Machiavel au parti socialiste

L’épisode se termine, mais j’ai été vraiment impressionné par la dureté du combat entre Ségolène Royal et Martine Aubry. J’ai été encore plus étonné de la tenacité incroyable de Ségolène Royal, de sa détermination à prendre la tête d’un parti moribond, divisé sur à peu près tous les grands sujets de politique. Franchement, quand on a des ambitions présidentielles, quel intérêt peut-on avoir à diriger un parti qui s’apprête à traverser un long, très long désert avant de renouer avec la victoire?
Autre question que je me pose là-tout-de-suite-maintenant : comment peut-on confier l’arbitrage d’un scrutin que l’on conteste à un membre du parti (Daniel Vaillant) qui soutenait Delanoë et donc au final Aubry? Pourquoi ne pas confier la tâche à un cabinet indépendant?
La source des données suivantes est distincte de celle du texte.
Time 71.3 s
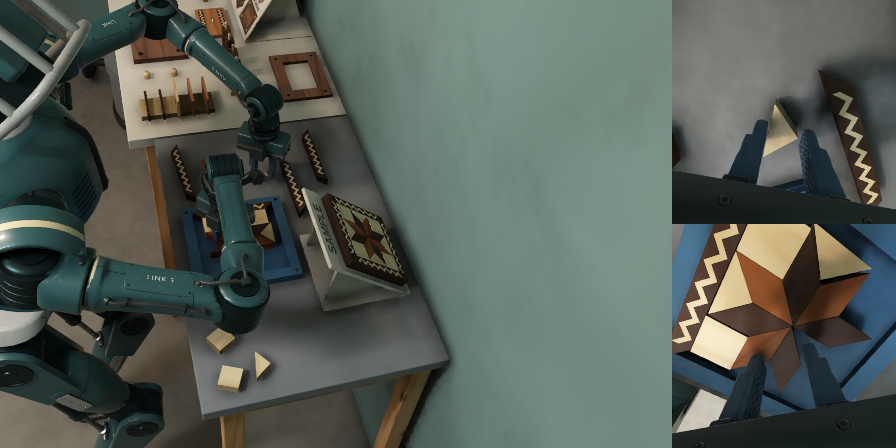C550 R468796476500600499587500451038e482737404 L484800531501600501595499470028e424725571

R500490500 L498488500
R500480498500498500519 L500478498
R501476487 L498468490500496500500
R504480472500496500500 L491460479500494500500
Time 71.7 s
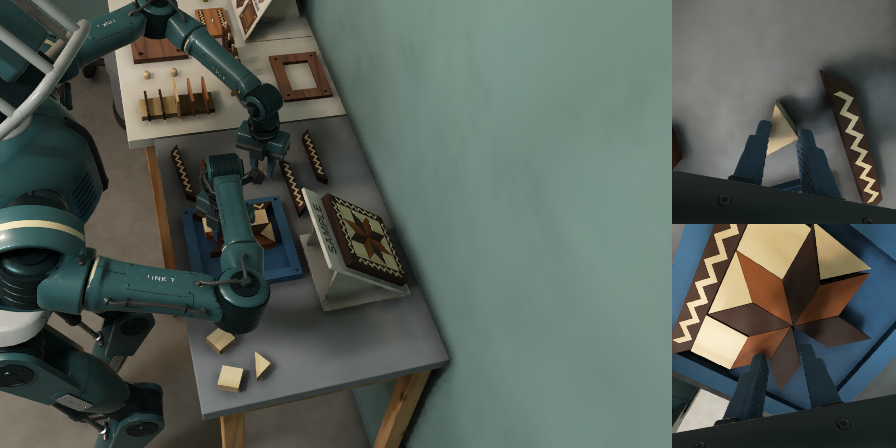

J’ai jamais rien compris au PS. Je n’y comprends toujours rien. La seule chose que je retiens, c’est qu’en matière de communication, Ségolène Royal reste quand même une sorte de référence ultime : elle, la perdante, finit de se forger son image de femme de fer, seule contre tous. Pendant ce temps là, la gagnante va devoir assumer les échecs de son parti sur les deux années à venir. Bien joué.
29 novembre 2008 à 20:30
Salut Antton,
J’aime toujours autant ta façon d’analiser l’actualité!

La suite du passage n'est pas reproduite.